Il temporaneo flirt con i groove e le ambientazioni elettroniche termina dopo un paio di album e col nuovo secolo, al suo tredicesimo lavoro solista, Moore torna… dalla moglie, cioè al blues. Quello suo, robusto e sonoro, lancinante e guerriero, episodicamente pacato e riflessivo nei giorni che gli prende la luna malinconica.
“Enough of the Blues” attacca in stile acustico arcaico col dobro. Ma sono trenta secondi, poi arriva la Fender ad abbaiare: perfetto, ci si sente a casa, la sua.
“You Upset Me Baby” è una cover di B.B. King con necessaria sezione fiati, perfetta per marcare gli stop&go nel suo percorso. L’artista imbraccia sicuramente la Gibson 335 uguale a quella der babbo suo Blues Boy il Re, quella in copertina insomma.
“Cold Black Night”: paurosa, tiro cosmico. Stratocaster massacrata.
“Sormy Monday” è un famoso slow blues di T.Bone Walker, palestra perfetta per esibirsi in quei vibrati assassini, ampissimi, devastanti.
“Ain’t Got You” di Calvin Carter è un classico shuffle noto per il mitico “gancio” dello stop e riffone di armonica, qui surrogata dalla chitarra del nostro.

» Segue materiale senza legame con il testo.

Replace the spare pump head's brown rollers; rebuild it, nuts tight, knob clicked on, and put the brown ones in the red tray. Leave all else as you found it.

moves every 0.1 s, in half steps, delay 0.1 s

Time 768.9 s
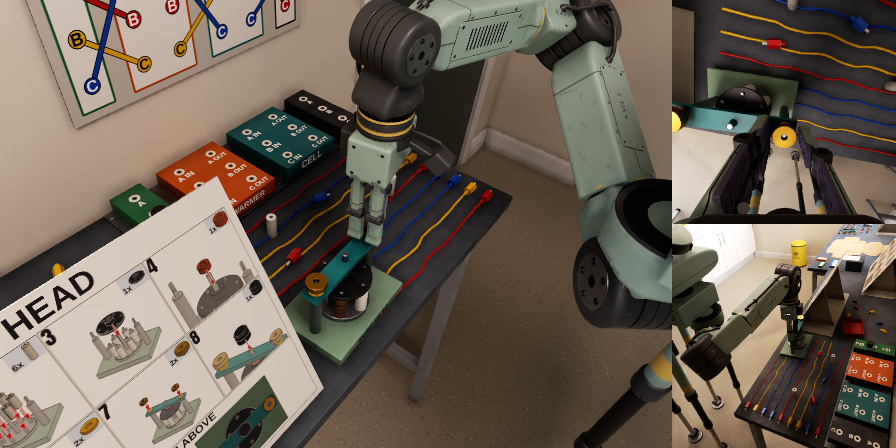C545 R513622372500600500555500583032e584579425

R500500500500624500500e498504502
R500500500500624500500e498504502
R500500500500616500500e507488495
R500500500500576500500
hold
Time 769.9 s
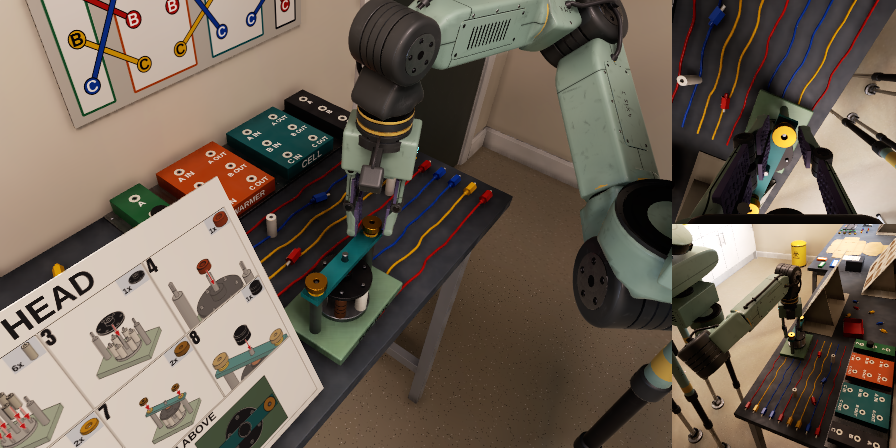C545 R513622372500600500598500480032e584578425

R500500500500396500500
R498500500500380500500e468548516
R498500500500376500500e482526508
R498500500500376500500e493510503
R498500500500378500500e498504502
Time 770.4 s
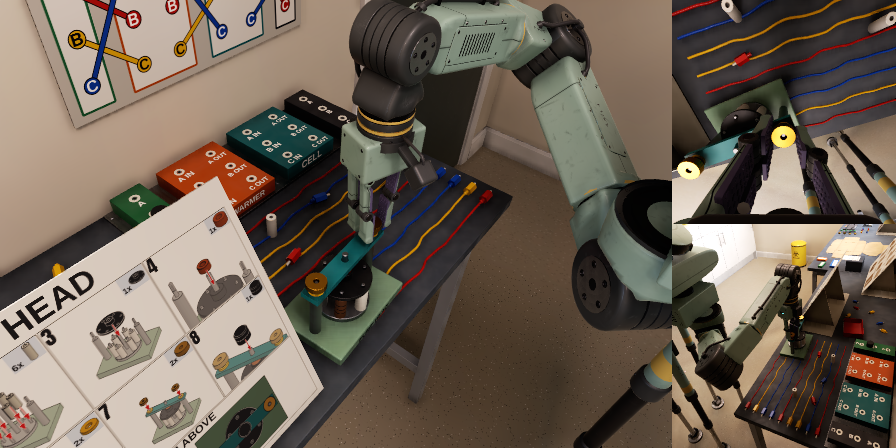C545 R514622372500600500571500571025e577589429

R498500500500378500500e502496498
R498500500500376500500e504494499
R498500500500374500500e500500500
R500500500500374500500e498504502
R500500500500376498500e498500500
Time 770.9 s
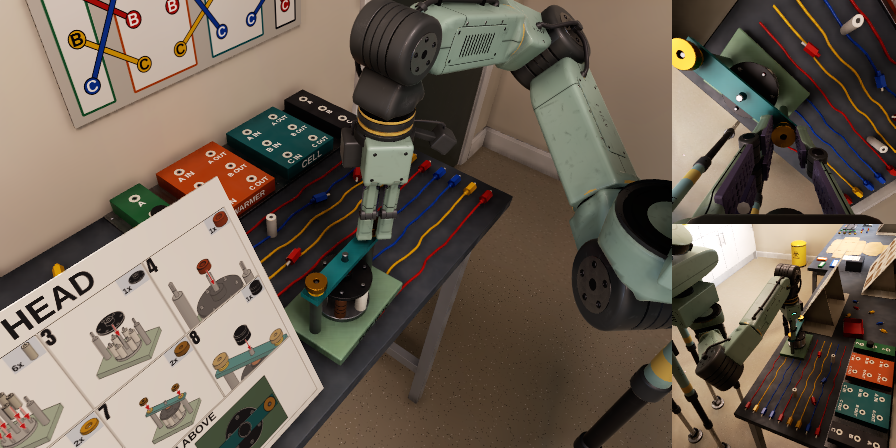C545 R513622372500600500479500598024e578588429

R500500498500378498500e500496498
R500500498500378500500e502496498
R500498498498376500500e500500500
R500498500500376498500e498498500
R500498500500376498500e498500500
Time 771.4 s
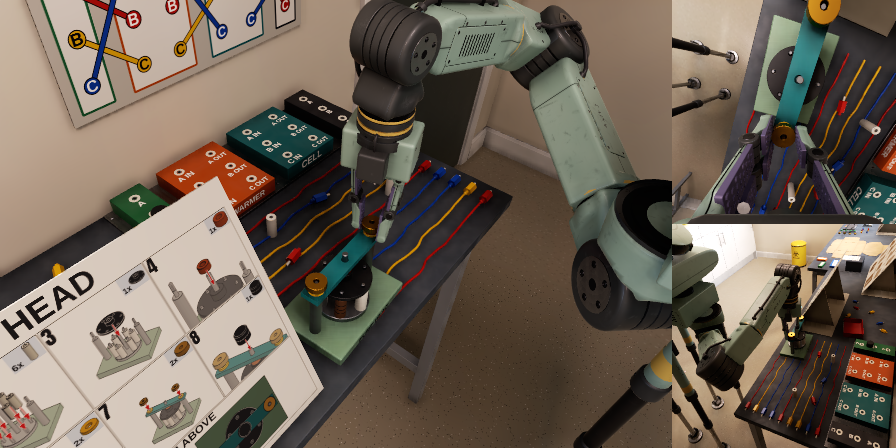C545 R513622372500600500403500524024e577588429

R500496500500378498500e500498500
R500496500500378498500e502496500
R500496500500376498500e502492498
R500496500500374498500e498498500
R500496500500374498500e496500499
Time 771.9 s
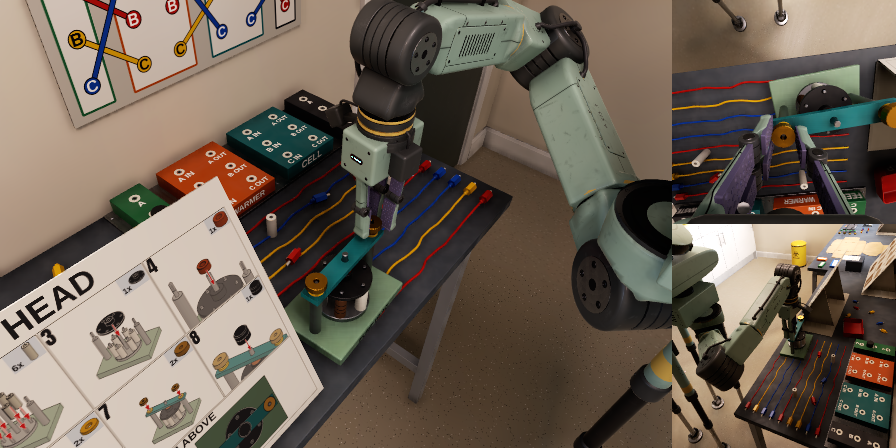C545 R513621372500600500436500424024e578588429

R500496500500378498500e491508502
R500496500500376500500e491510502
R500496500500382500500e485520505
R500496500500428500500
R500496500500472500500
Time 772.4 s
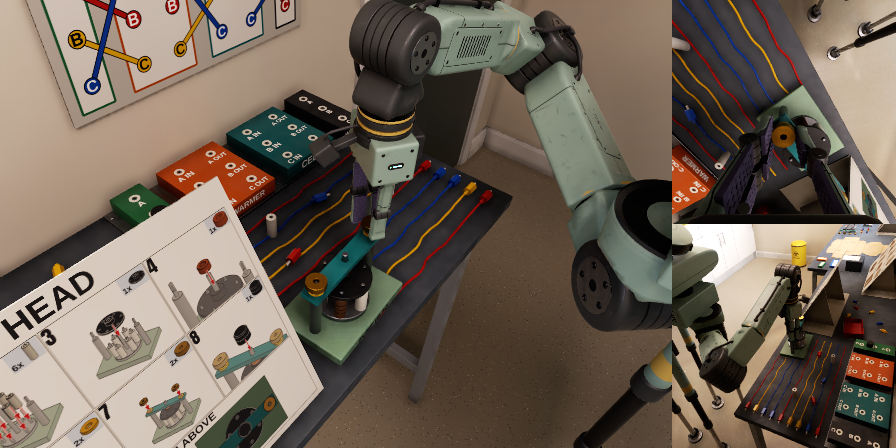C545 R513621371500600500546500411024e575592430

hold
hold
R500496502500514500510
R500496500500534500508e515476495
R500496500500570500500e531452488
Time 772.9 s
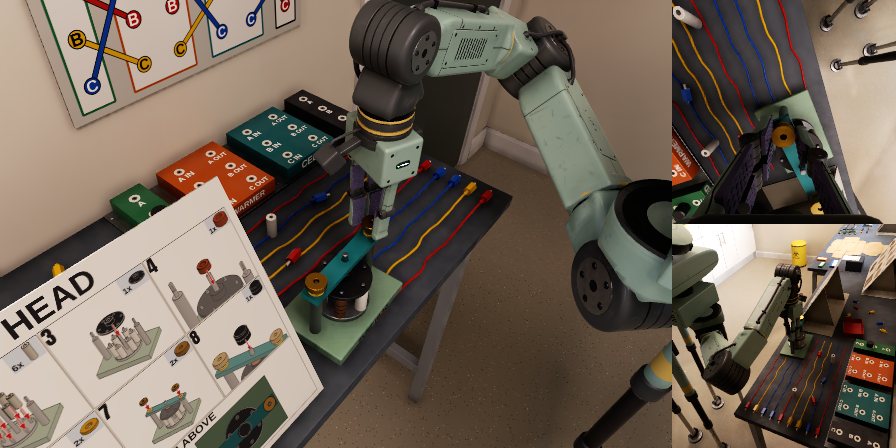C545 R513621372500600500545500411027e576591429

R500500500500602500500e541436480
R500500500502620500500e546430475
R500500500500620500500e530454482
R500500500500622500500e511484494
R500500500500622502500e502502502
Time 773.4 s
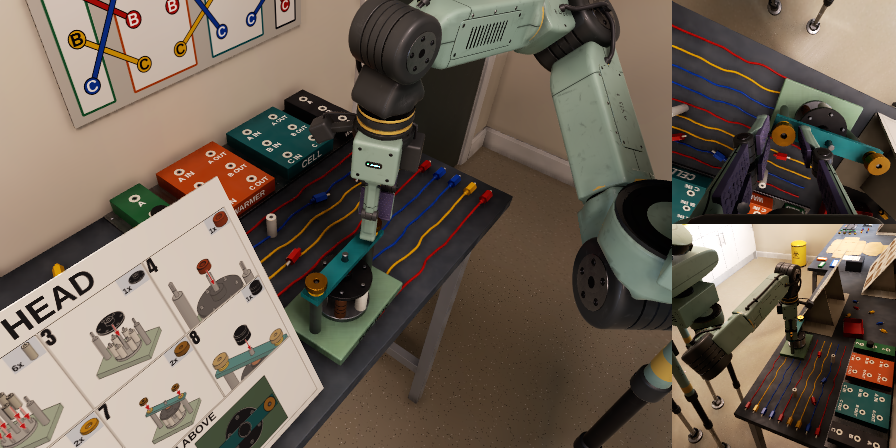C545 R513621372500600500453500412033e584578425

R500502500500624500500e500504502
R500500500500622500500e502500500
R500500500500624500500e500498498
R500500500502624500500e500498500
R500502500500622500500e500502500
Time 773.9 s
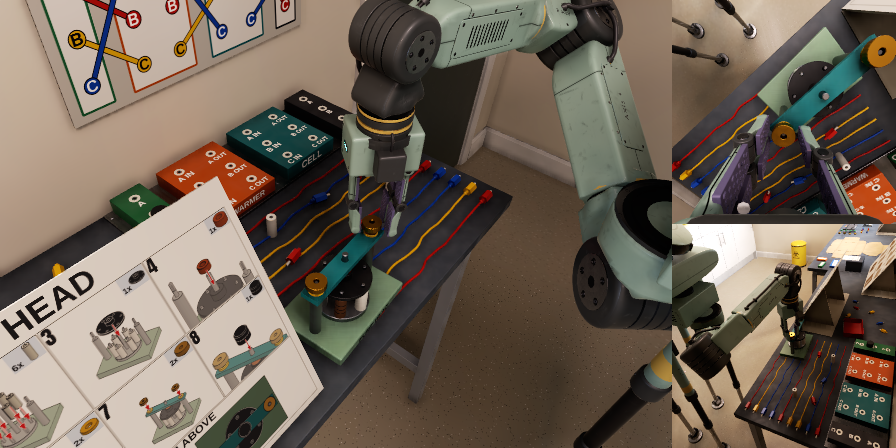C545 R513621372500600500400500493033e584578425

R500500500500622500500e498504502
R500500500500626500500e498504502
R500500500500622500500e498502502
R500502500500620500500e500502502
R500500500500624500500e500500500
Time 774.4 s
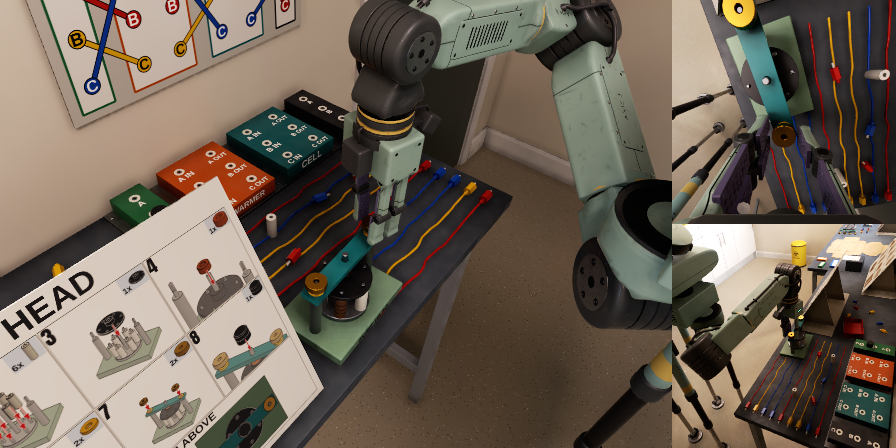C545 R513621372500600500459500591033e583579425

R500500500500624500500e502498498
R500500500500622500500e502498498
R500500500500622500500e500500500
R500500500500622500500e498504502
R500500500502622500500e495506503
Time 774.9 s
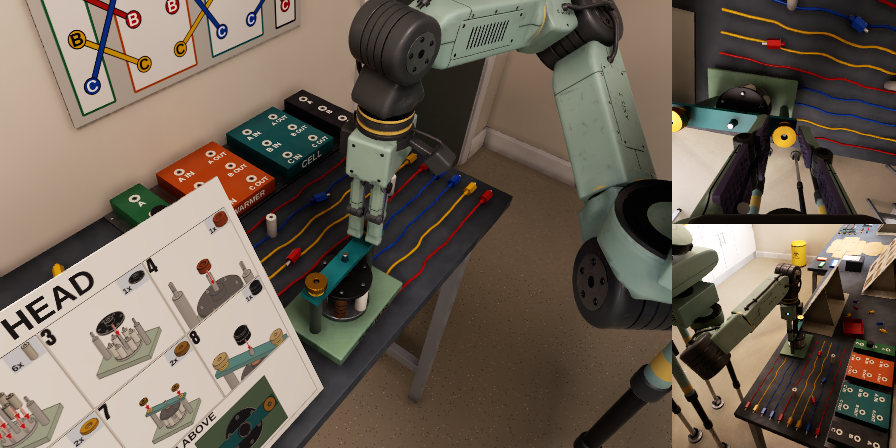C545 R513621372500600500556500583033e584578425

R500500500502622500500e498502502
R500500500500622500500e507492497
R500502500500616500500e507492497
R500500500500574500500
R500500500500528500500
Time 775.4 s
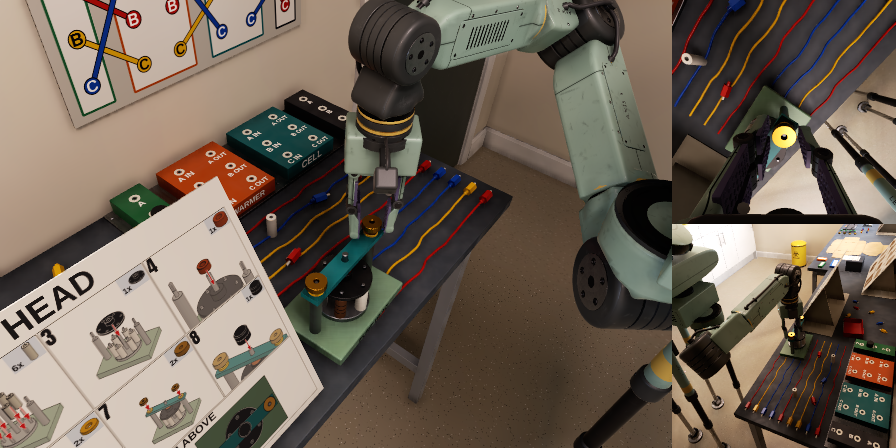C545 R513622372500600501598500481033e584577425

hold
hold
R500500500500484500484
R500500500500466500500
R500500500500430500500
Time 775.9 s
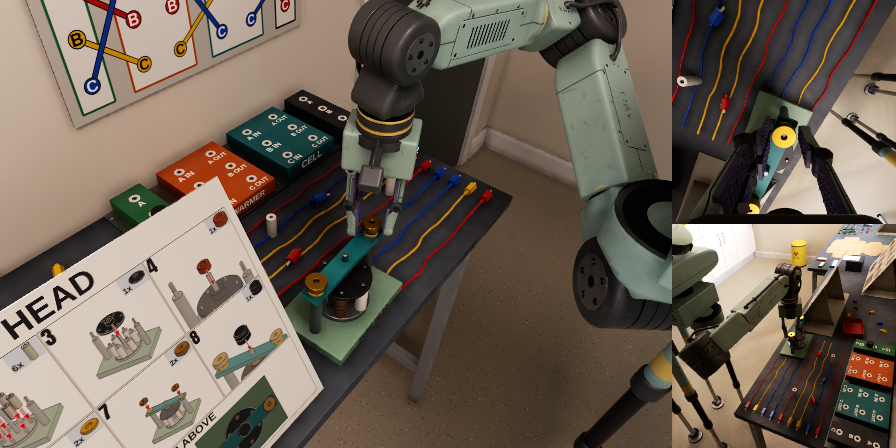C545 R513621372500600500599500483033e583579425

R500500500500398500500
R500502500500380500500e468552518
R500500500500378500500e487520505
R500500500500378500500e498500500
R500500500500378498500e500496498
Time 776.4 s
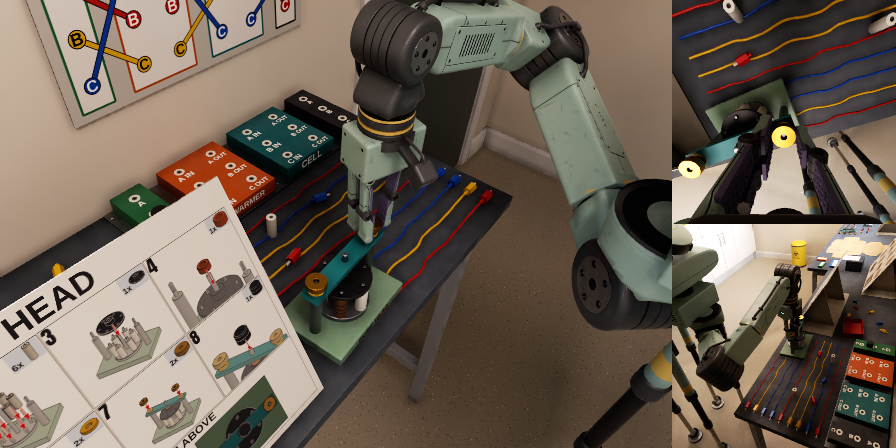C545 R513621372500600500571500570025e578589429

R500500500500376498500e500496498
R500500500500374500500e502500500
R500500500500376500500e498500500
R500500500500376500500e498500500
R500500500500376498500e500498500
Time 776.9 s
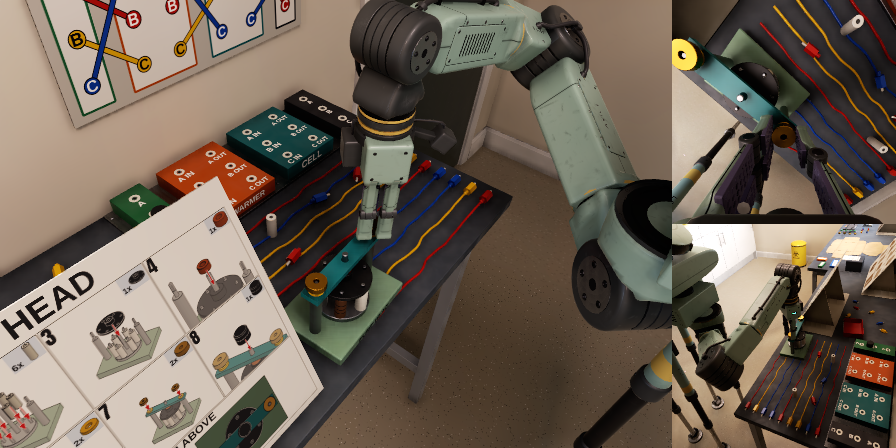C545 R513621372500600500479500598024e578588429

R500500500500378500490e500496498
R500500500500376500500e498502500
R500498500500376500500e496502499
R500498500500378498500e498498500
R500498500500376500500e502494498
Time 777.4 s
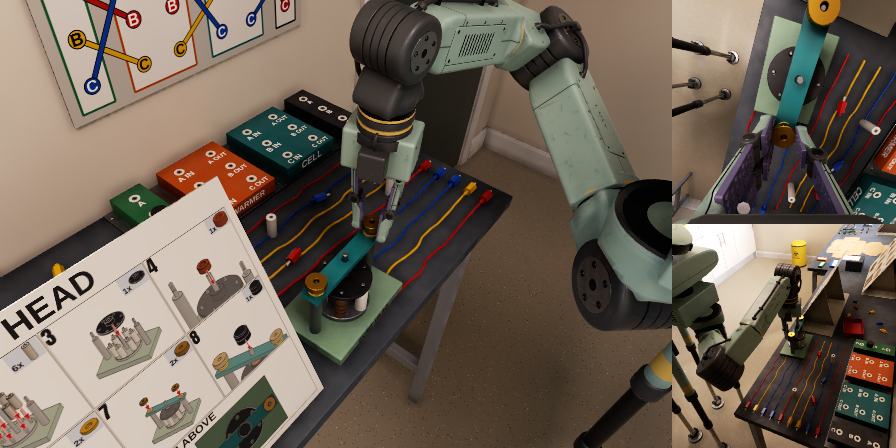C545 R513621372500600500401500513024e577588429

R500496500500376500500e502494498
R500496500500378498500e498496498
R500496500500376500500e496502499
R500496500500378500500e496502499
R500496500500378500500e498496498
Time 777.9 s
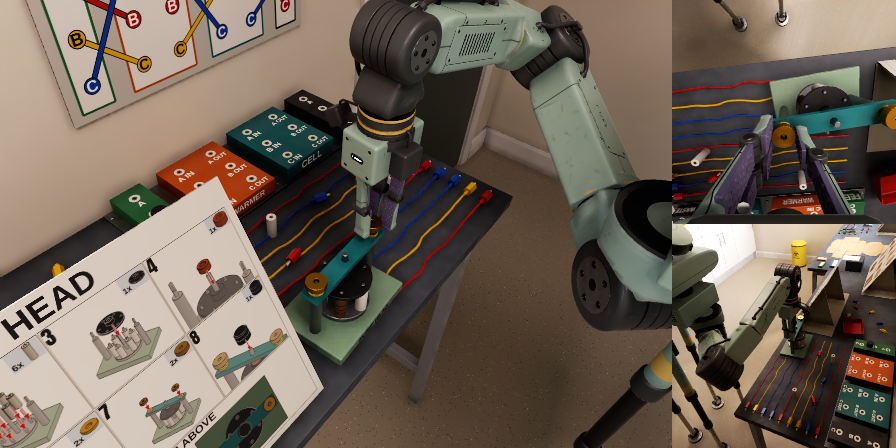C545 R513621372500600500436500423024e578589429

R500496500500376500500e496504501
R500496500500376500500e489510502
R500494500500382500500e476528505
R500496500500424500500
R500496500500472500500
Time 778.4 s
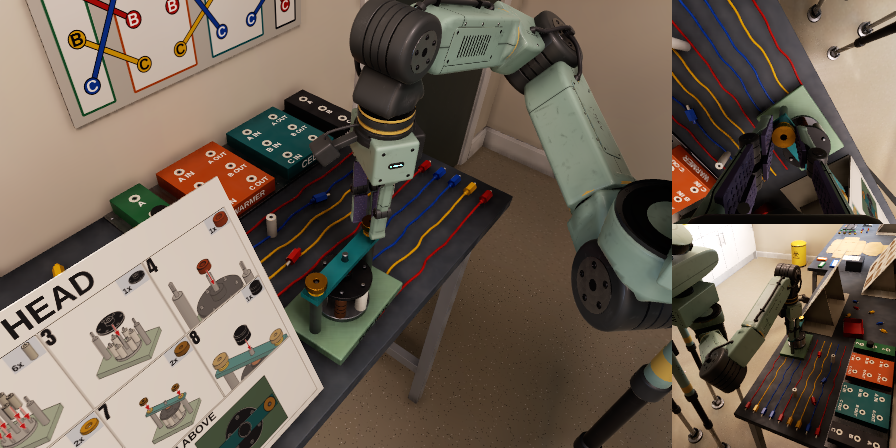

“Picture of the Moon”: eccolo a metà disco il puntuale lentone sfila-mutande, anche se lui in realtà canta di essere stato lasciato solo. E s’immalinconisce, gli è rimasta solo una luna in fotografia… La Les Paul giallastra del ’59 fa la solita porca figura, in mano al suo più degno utilizzatore.
“Looking Back”: questa è di Johnny “Guitar“ Watson ed è un rock’n’roll corto, svelto e cadenzato.
“The Prophet” è lenta di nuovo ma diversa, perché è strumentale e molto blues. La leggenda irlandese ci parla, letteralmente, nella maniera più lancinante e malinconica raggiungibile sulla chitarra elettrica. Pezzone inenarrabile, specchio di un’anima instabile e mesta. Il finale lunghissimo, giocato maneggiando la manopola del volume, è straziante.
“How Many Lies” è un boogie blues scolastico, ma brillante. Chitarra “sottile” di timbro, dev’essere una Telecaster. Il maestro ne abusa per sei minuti buoni, per il nostro godimento.
“Drowning in Tears”: ancora la malinconia di Moore in un numero finale interminabile, ma che si beve tutto d’un fiato. Lui piagne, piegato, e la sua chitarra insieme a lui. Devono averlo lasciato in tante (tipo intrattabile, dice Glenn Hughes… uno buono!). Per me le donne lo lasciavano per farsi dedicare dei pezzoni così, che per chi ci capisce sono irraggiungibili nirvana di piacere e ammirazione. In certi punti esegue quattro note al minuto, massimo, pizzicandole e poi vibrandole a lungo in tutte le maniere, con l’amplificatore che gli restituisce le armoniche sempre in maniera diversa, che sia benedetto anche lui. Non se po’ capì… la qualità! La sensibilità! Il cuore! La comunicativa… Una perla! La perla più grossa del disco. Con l’ultima pizzicata di corda fa durare il suono per un minuto, ci fa un discorso. Che roba.
La canzone sfuma lentissima e con essa il disco ma lui è ancora lì, che sfiora qualche corda, lacerato. Quanto avrei voluto esserci quella sera, quella notte in sala di regia a vederlo, oltre che sentirlo, suonare quest’addio ad una tipa sua, in questa maniera così sublime!